This year, the NGO Delegation report focuses on the importance of the legal environment to national HIV response. Last year, our report focused specifically on stigma and discrimination and its impact on the access to prevention and care services. This year, our report complements the information collected last year from more than 1000 respondents.
In 2011, we conducted a series of 27 focus groups in which approximately 250 participants from every region of the world participated, covering a broad range and diversity of people. All focus groups were developed with the same methodology ensuring a common result. The feedback and commitment all participants have shown is strong evidence of the need to share their experiences and also to bring solutions so that others avoid suffering similar violations and abuses.
These encourage us to be messengers of their experiences and voices.
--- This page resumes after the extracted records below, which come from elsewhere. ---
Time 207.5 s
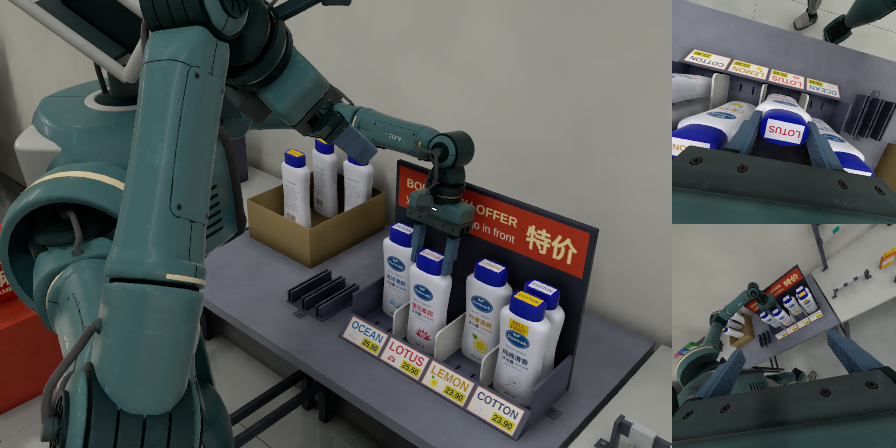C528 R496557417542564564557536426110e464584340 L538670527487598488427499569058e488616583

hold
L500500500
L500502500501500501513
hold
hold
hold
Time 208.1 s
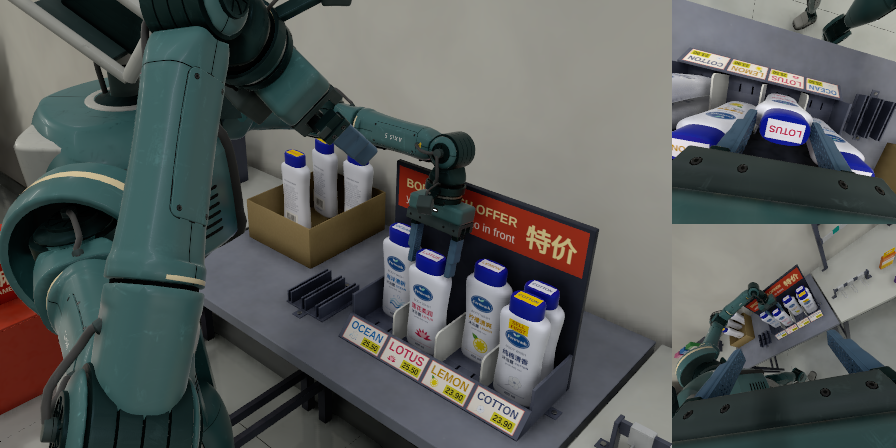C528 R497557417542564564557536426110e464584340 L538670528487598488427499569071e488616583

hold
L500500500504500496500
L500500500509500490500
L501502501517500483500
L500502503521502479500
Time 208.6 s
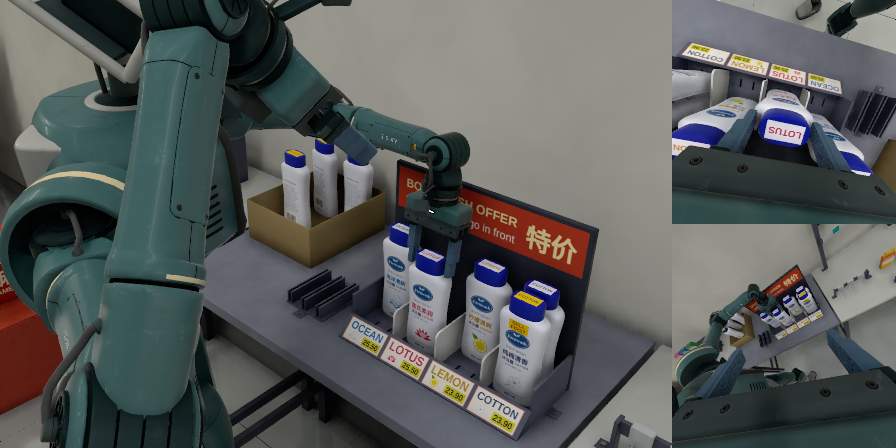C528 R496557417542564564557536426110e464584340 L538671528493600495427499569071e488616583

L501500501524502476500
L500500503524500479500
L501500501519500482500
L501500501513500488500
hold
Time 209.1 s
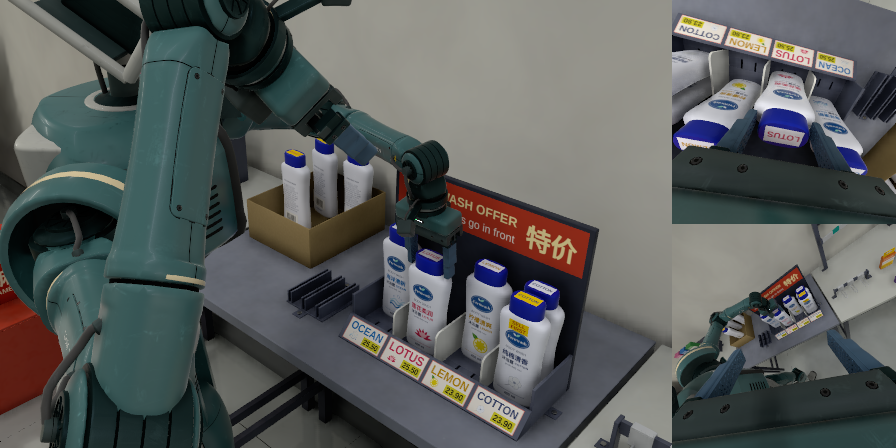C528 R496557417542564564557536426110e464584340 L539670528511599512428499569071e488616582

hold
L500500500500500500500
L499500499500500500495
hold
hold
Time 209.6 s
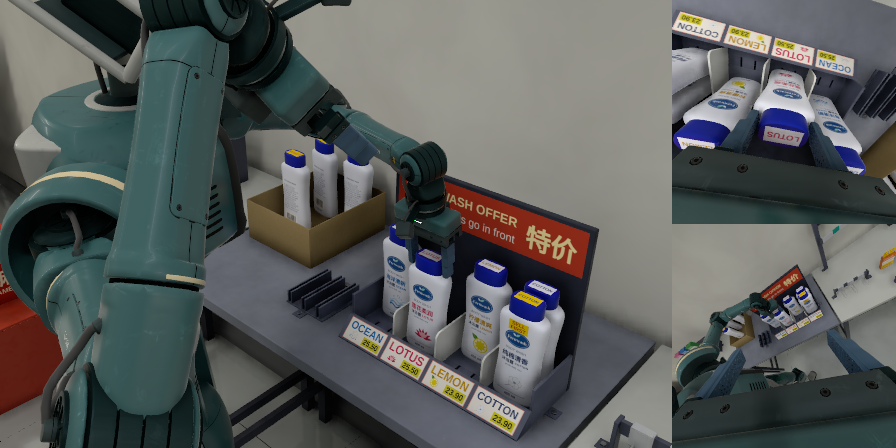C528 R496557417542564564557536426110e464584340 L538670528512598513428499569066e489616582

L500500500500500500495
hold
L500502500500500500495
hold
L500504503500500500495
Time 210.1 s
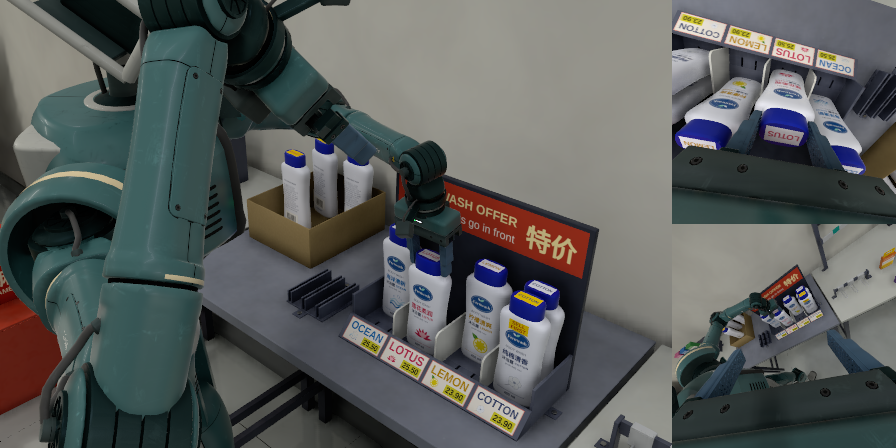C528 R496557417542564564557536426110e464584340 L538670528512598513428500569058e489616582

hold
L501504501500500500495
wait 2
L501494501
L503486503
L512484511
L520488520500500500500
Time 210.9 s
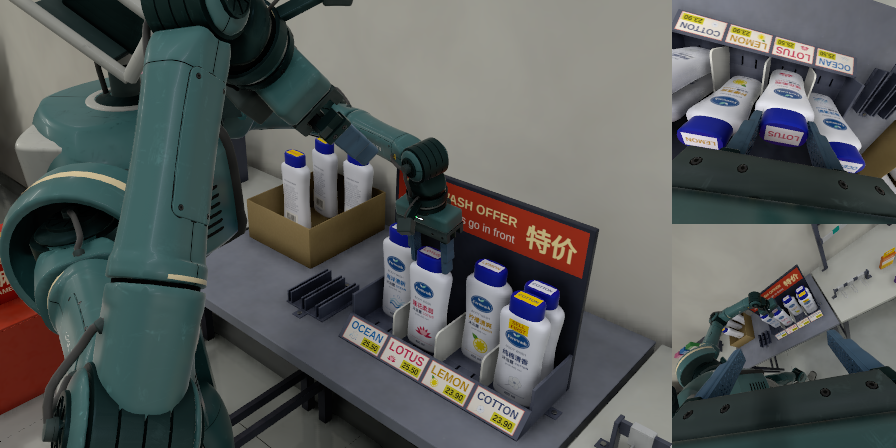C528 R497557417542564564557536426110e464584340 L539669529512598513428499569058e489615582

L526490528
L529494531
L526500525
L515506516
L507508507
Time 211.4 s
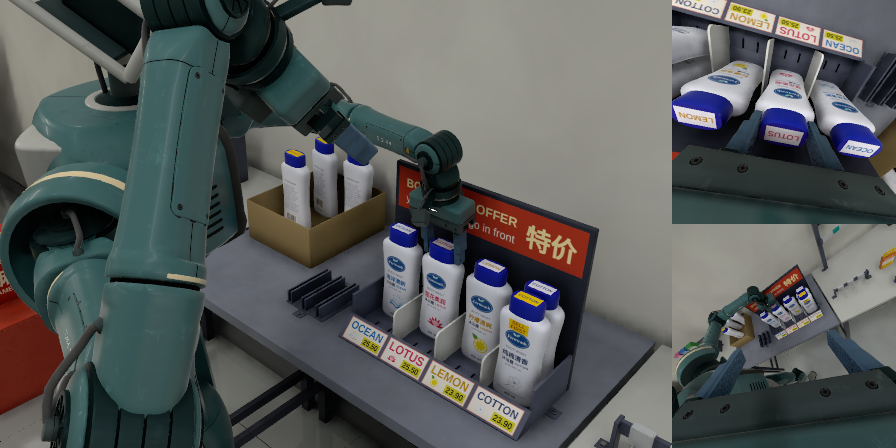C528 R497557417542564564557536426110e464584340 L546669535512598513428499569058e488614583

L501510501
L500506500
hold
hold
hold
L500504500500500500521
The NGO Delegation is in a very difficult position today. In preparing the NGO report, we undertook an in-depth process of gathering testimonials from our respective constituencies around the planet. We heard terrible, heart breaking stories of injustices, which many of us experience and witness first hand ourselves on a day-to-day basis. The only logical starting position given what we heard and given what many of us know as the truth is to ask that unwarranted criminalization and punitive treatment of people living with and most affected by HIV stop – first because it is wrong and second because it is fueling AIDS.
Now we invite you to see the video that summarizes the report with the voices and faces of the real actors.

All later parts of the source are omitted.